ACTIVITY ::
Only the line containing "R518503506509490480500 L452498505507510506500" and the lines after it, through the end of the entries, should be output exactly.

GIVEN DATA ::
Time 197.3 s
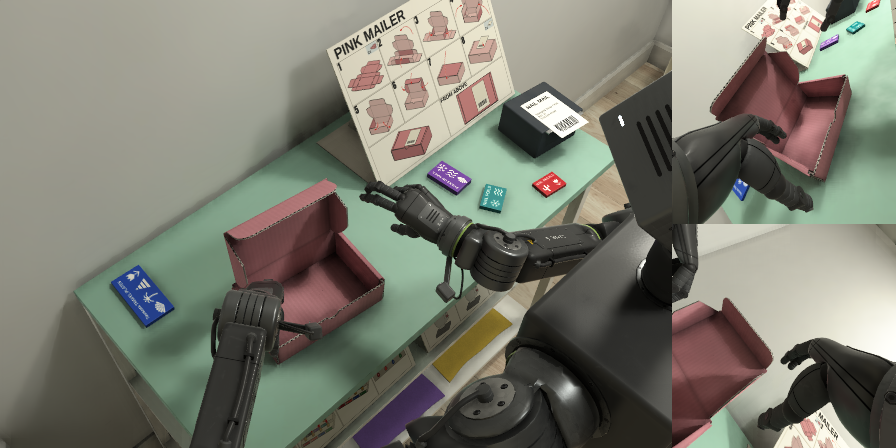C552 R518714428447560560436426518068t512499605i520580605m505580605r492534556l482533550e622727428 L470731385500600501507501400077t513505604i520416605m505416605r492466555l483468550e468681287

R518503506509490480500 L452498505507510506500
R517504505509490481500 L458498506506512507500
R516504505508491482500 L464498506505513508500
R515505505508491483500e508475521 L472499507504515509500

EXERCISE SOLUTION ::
R518503506509490480500 L452498505507510506500
R517504505509490481500 L458498506506512507500
R516504505508491482500 L464498506505513508500
R515505505508491483500e508475521 L472499507504515509500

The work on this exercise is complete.